The American author is very critical of technological platforms because, in reality, the famous mantra that, being an apparently free service, we are the product has been surpassed. Rushkoff goes further and affirms that we have already transgressed that point, because “in this type of platforms we are not so much the product as the workforce. We read, click, publish and retweet diligently (…) all of that is work. All this relationship that we establish with the platforms has modified our vision of the world, we have removed them from their obvious layers of responsibility until we reach the point that “we have decided that capitalism implies being affectionate and empathetic with companies, and rigorous and Darwinian with individuals”, something that became evident in a very obvious and alarming way with the COVID pandemic that made us more flexible with the abuses committed by large companies and with whom we ended up collaborating in their rise and expansion. Thus, the pandemic isolated us, not only physically but also emotionally and humanitarianally, since we stopped interacting with those who are outside our bubbles and that is a problem because “we usually establish relationships with other people through subtle social signals that have evolved over time.” centuries to promote emotional ties and group sharing. A pandemic that made us buy objects and food that were brought to us by delivery people exposed to viruses in their workplaces and shared transportation while we received them in the comfort of our home with our eyes closed so as not to see that the distance between them and us was not It was measured in centimeters but in bills.

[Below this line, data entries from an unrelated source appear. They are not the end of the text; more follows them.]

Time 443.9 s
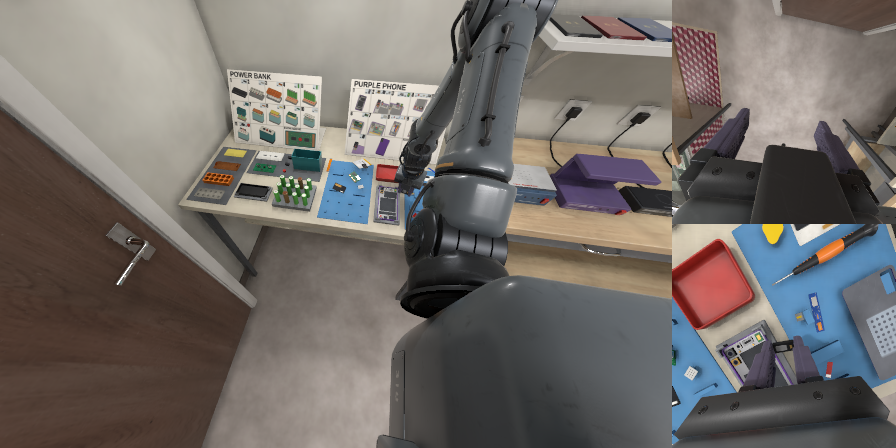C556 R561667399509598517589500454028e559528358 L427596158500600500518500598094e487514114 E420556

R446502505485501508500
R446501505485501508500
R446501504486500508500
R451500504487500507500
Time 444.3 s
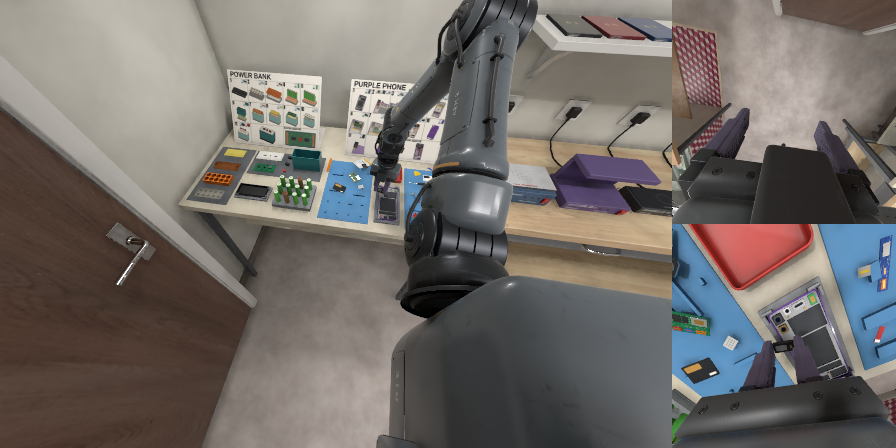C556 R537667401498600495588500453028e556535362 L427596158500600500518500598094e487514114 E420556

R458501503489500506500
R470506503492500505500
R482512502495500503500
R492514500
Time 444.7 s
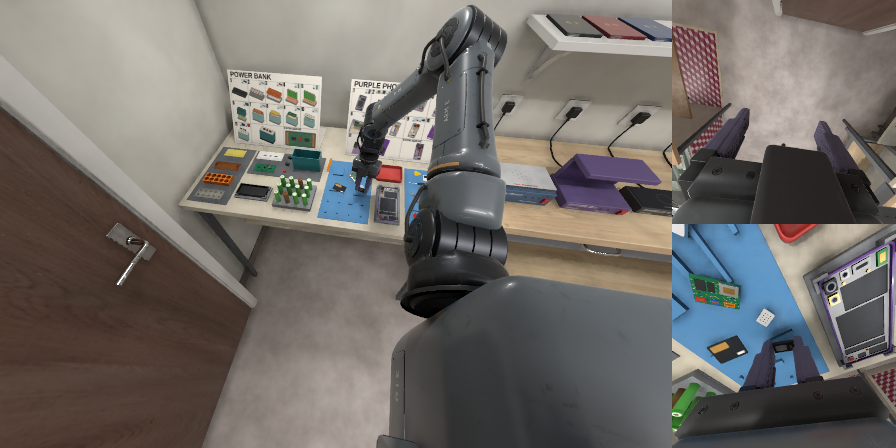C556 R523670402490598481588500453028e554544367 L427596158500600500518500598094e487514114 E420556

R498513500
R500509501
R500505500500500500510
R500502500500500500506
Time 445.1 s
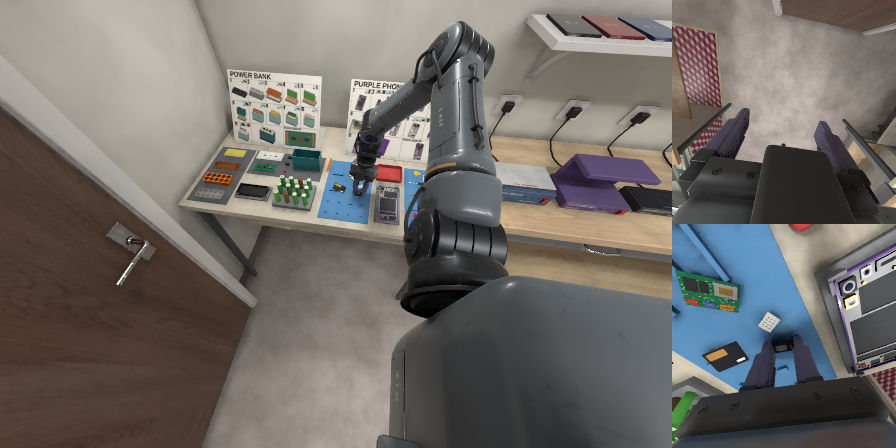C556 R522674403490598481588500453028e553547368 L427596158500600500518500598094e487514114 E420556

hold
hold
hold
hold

And, despite the benefits that technological progress can bring us on a daily basis, it is also true that, as the author states, “the best that technology can really offer us is a false illusion of isolation: regardless of What happens to others—be it a specific virus or a system-wide climate catastrophe—can make us feel protected (…) no matter how immersed we are in the online game of life, the real world, the of viruses, poverty, terrorism, climate change and other horrors, persists. “It’s just that we are less able to empathize with him.” A climate change that invades us and of which we pretend to believe that we are oblivious to its consequences while we increase its effect with the illusion that there will always be a possibility of stopping it. Because in the mentality of those who govern the system, the solution has always been to move forward, sweeping everything away, leaving corpses along the way that lie quickly forgotten buried under the rubble left by progress, because “the rhetoric of Silicon Valley (… ) always exhibits the same distinctive features as those business plans: progress, future, optimism, transformation, profit. But usually these are just euphemisms to refer to conquest, colonization, domination, extraction. And in this flight always forward, it is easy to deduce that “each of us is becoming more valuable as a set of data than as consumers of flesh and blood, or even as human beings” because “possibly the most tragic defect of the triumphalists “technological means is their absolute contempt for history.”

Rushkoff states that “the most aggressive conquerors and capitalists in the world (…) move quickly when breaking things so that, when they fall, the rubble they leave behind does not reach them” although unfortunately the rubble does not disappear, we just stop seeing it at once. fix our gaze towards a stellar horizon full of progress and new technologies that, once again, they believe can save us because “like a small child who wants to hide and believes that by covering his eyes with his hands he can prevent those who try to see him.” depending on digital technology to mediate with the world of media is going to be in for a good surprise” and goes into depth by quoting John Culkin (one of the fathers of media theory) stating that “we become what we contemplate. We shape our tools and then our tools shape us. We have reached this point, we have become the product of its products, now the question is to discover if we will be able to overcome a world that, always taking us forward, directs us directly to an abyss from which there is no technological exit but a humanistic one because , after all, “since when are humans here to serve the economy?”